The group had reached the outskirts of a small town. A woman spoke to the others, who would avoid the town as usual.
“I’ll go there. I’ll bring this pathogen to the people in that town.” She smiled. Her smile was terrifying like a rictus. She looked like she’d already accepted her own death. Her face was pale and gaunt from exhaustion and hunger. She would go to the town alone.
“Go. Make your way as close to the center of town as you can,” a man said. “Before you reach it, your body will start to burn. The people will not leave your corpse alone. They will touch you to move or bury you, and then the pathogen will spread.”
The child was sad to see the woman go. She had always given the child extra nuts and roots and she’d often sung them lullabies at bedtime. The thought of her leaving and not coming back was unbearably painful. The child wanted to cling to her to prevent her from leaving, but they didn’t. The woman had the right to make her own choices. The child shouldn’t make her second-guess herself. The child hid behind the rest of the group so that they wouldn’t have to watch her walk away.

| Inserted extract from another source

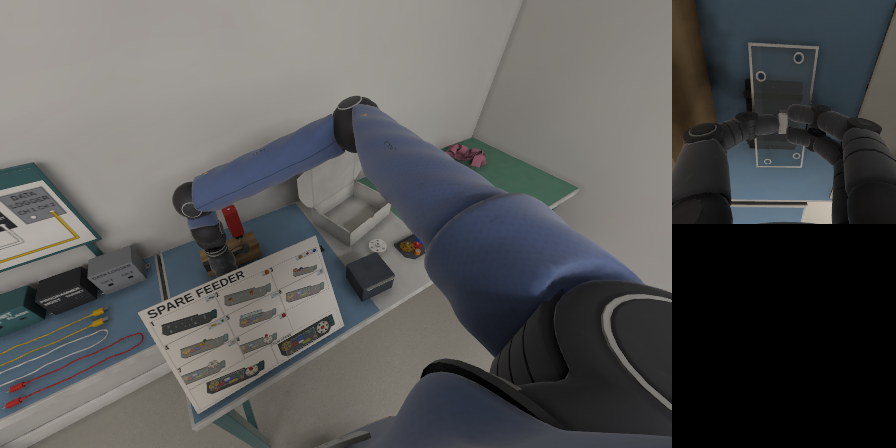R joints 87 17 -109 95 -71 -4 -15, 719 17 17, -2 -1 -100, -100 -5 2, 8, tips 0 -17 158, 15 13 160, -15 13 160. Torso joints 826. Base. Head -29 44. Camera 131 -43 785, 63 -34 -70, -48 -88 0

A flame flickered in the night air.
The child watched the town burn. The group was far enough away for the fire to not affect them. A column of smoke rose into the sky and blotted out the moon.
The child wondered if the woman had accomplished her goal. Had she managed to pass on the pathogen? Why would she want to do that? Had she increased the number of people in the world who caught this terrible disease?
No one in the group had the courage to go into the town and see what had happened for sure.
“Why?” the child asked. “The people in this town might not have anything to do with the disease. Killing them with it is as bad as what the enemy does.” Tears coursed down the child’s cheeks.
The boy looked at the child, his face cast in deep shadow. “It’s like I said before,” he said. “There’s no such thing as innocent bystanders anymore.”